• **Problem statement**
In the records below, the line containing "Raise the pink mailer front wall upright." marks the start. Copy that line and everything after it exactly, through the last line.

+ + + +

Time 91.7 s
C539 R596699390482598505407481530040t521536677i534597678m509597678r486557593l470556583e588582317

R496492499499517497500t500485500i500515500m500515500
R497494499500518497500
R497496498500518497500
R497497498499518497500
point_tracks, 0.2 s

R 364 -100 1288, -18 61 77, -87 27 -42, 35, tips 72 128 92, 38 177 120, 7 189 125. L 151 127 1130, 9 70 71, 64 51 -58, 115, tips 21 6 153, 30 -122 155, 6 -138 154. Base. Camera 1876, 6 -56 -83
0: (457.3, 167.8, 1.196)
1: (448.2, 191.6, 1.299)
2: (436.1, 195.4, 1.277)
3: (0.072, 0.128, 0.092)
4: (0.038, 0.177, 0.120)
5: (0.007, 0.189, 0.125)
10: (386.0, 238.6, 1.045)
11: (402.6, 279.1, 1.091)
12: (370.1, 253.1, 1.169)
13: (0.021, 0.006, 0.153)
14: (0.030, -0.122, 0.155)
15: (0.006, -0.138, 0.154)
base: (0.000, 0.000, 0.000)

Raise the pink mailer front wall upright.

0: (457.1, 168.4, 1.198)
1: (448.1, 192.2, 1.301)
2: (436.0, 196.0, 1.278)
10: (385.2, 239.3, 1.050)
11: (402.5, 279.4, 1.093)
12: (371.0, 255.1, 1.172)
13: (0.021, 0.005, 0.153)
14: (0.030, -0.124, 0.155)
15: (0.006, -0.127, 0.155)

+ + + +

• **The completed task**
Raise the pink mailer front wall upright.

0: (457.1, 168.4, 1.198)
1: (448.1, 192.2, 1.301)
2: (436.0, 196.0, 1.278)
10: (385.2, 239.3, 1.050)
11: (402.5, 279.4, 1.093)
12: (371.0, 255.1, 1.172)
13: (0.021, 0.005, 0.153)
14: (0.030, -0.124, 0.155)
15: (0.006, -0.127, 0.155)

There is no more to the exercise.